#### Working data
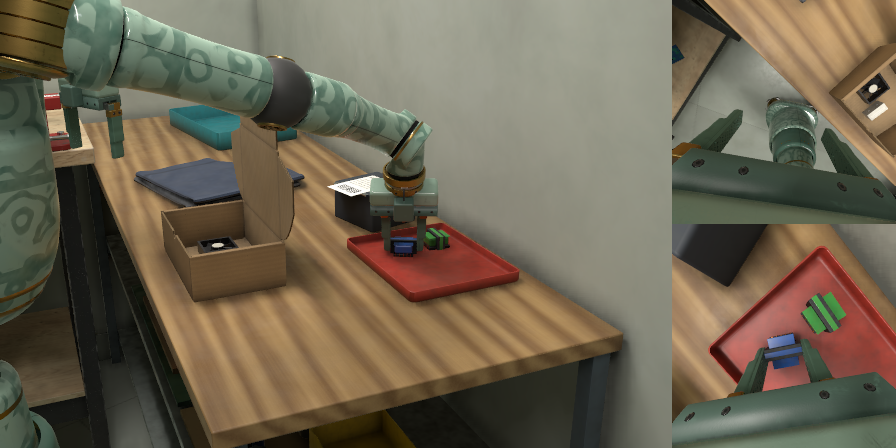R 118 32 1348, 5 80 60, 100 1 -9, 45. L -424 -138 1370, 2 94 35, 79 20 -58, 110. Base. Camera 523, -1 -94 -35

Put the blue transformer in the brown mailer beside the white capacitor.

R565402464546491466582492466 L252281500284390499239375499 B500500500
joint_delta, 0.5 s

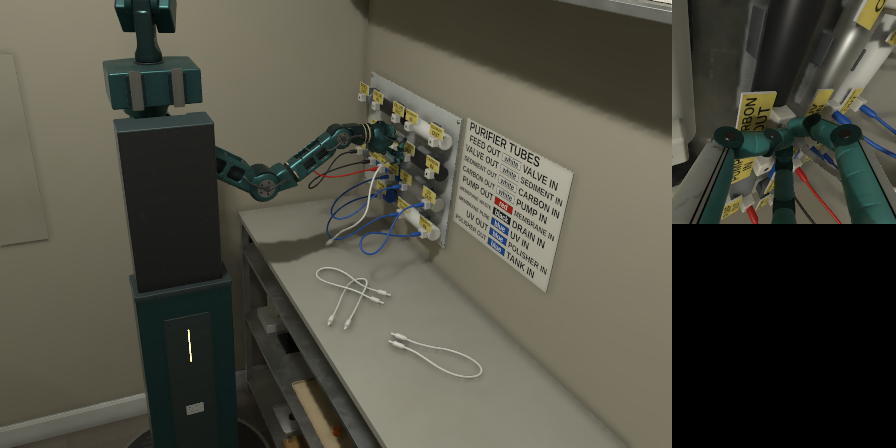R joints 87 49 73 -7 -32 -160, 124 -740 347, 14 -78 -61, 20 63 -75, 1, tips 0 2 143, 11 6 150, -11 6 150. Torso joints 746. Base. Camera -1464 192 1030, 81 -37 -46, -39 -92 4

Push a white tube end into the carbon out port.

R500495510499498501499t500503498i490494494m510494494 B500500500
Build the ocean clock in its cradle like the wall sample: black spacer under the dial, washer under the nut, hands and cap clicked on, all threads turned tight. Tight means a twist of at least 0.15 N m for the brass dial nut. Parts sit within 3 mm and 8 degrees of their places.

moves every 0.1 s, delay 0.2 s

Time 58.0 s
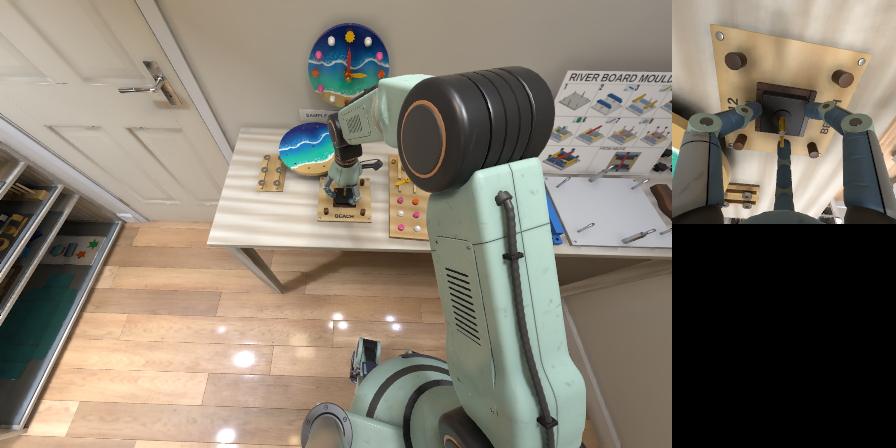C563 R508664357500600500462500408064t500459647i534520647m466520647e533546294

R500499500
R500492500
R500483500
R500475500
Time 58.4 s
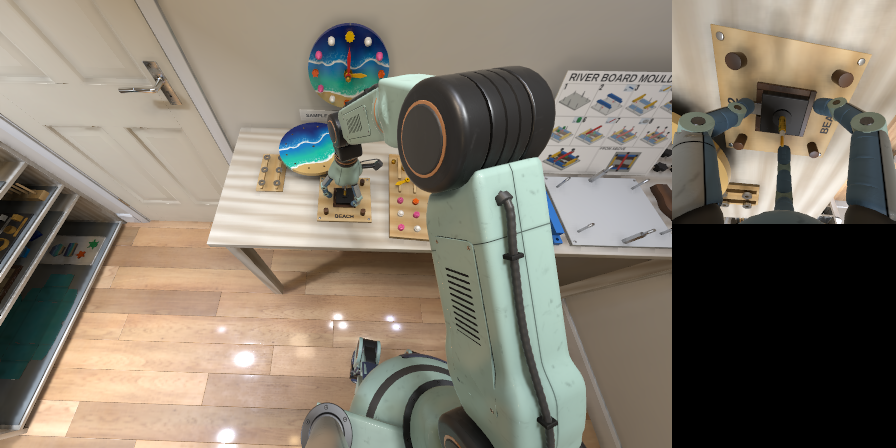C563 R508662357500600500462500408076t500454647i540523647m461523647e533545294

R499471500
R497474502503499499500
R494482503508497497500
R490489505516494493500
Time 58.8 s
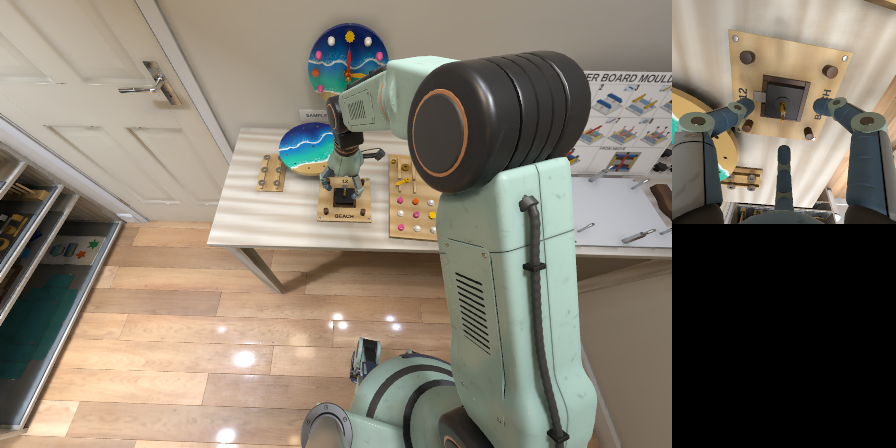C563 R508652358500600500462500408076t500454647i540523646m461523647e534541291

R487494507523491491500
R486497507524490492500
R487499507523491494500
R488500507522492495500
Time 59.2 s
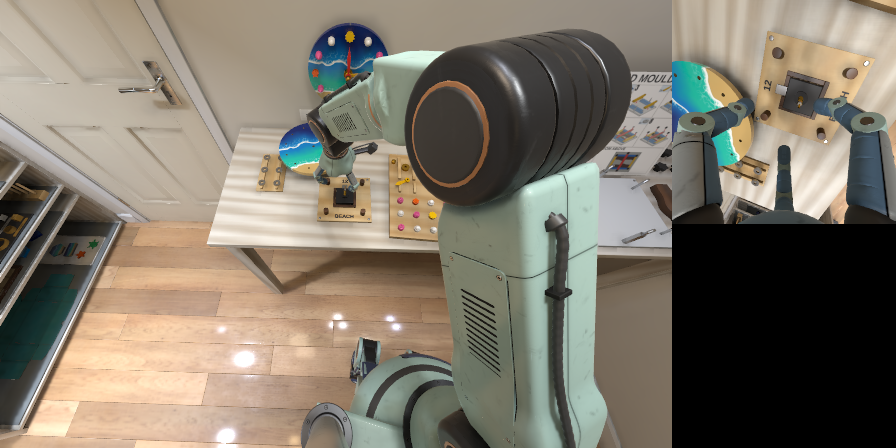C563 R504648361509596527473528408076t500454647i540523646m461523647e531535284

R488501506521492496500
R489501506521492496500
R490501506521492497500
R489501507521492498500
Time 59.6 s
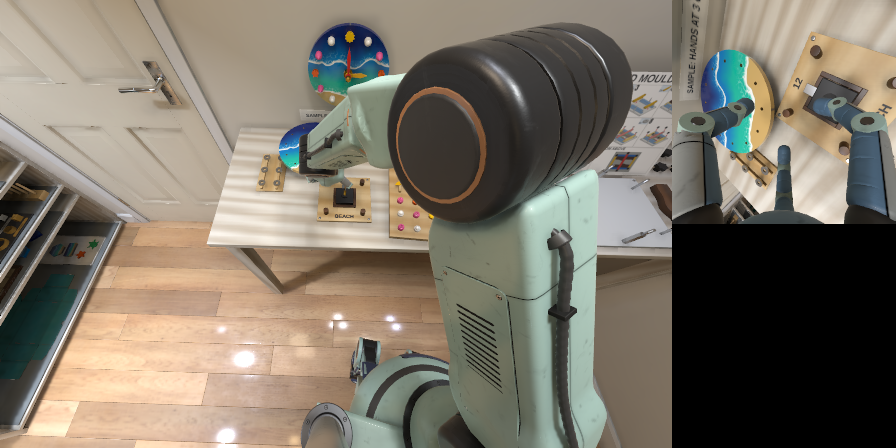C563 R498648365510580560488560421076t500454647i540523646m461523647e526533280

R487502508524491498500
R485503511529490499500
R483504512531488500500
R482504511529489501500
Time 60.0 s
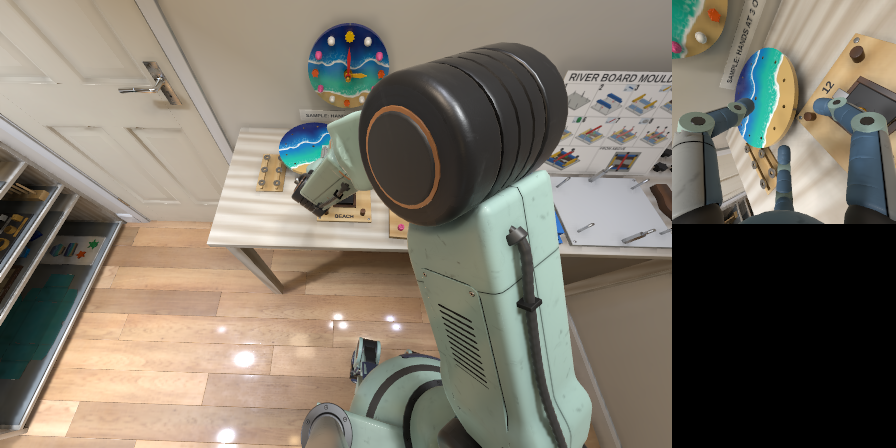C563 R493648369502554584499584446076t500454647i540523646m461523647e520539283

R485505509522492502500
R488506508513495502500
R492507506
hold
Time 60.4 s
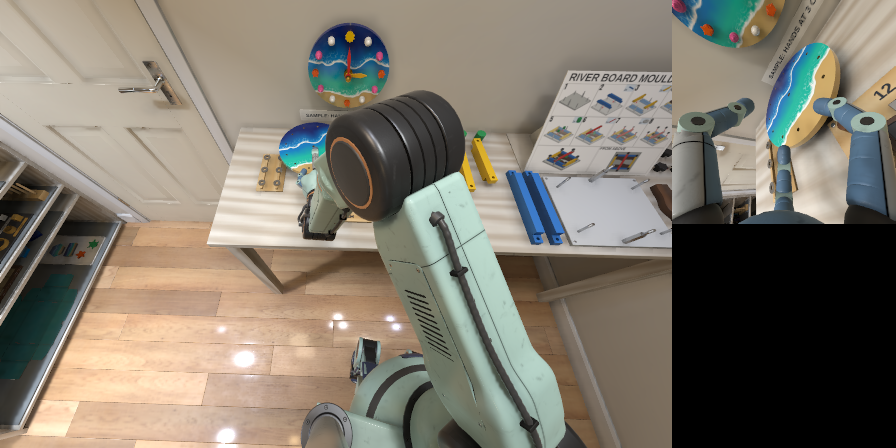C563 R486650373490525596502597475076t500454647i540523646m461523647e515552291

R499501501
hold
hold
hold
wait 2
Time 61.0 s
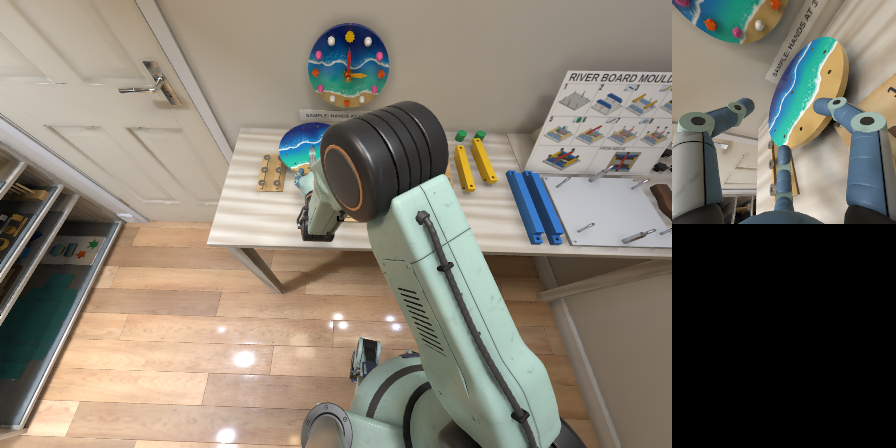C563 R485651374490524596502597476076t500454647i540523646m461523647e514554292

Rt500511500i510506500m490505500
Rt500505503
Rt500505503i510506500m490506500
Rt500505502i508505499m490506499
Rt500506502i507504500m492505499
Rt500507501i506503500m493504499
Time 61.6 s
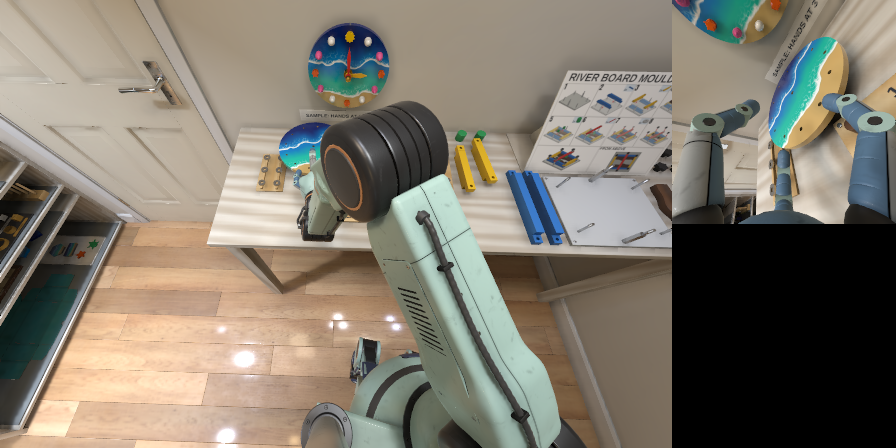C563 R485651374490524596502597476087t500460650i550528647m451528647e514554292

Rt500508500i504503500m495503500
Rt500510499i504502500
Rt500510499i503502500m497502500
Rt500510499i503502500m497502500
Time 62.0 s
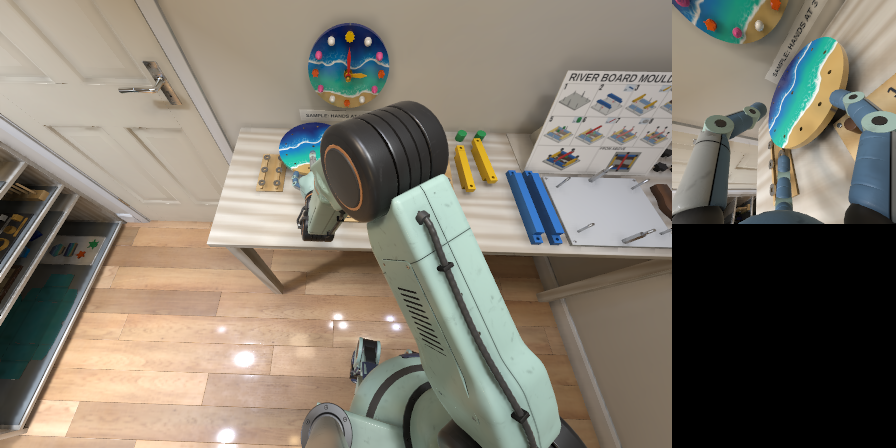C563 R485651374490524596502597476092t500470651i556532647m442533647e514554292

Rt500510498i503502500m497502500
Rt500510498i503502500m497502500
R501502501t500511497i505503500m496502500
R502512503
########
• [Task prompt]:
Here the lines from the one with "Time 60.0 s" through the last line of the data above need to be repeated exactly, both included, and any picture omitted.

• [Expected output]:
Time 60.0 s
C563 R493648369502554584499584446076t500454647i540523646m461523647e520539283

R485505509522492502500
R488506508513495502500
R492507506
hold
Time 60.4 s
C563 R486650373490525596502597475076t500454647i540523646m461523647e515552291

R499501501
hold
hold
hold
wait 2
Time 61.0 s
C563 R485651374490524596502597476076t500454647i540523646m461523647e514554292

Rt500511500i510506500m490505500
Rt500505503
Rt500505503i510506500m490506500
Rt500505502i508505499m490506499
Rt500506502i507504500m492505499
Rt500507501i506503500m493504499
Time 61.6 s
C563 R485651374490524596502597476087t500460650i550528647m451528647e514554292

Rt500508500i504503500m495503500
Rt500510499i504502500
Rt500510499i503502500m497502500
Rt500510499i503502500m497502500
Time 62.0 s
C563 R485651374490524596502597476092t500470651i556532647m442533647e514554292

Rt500510498i503502500m497502500
Rt500510498i503502500m497502500
R501502501t500511497i505503500m496502500
R502512503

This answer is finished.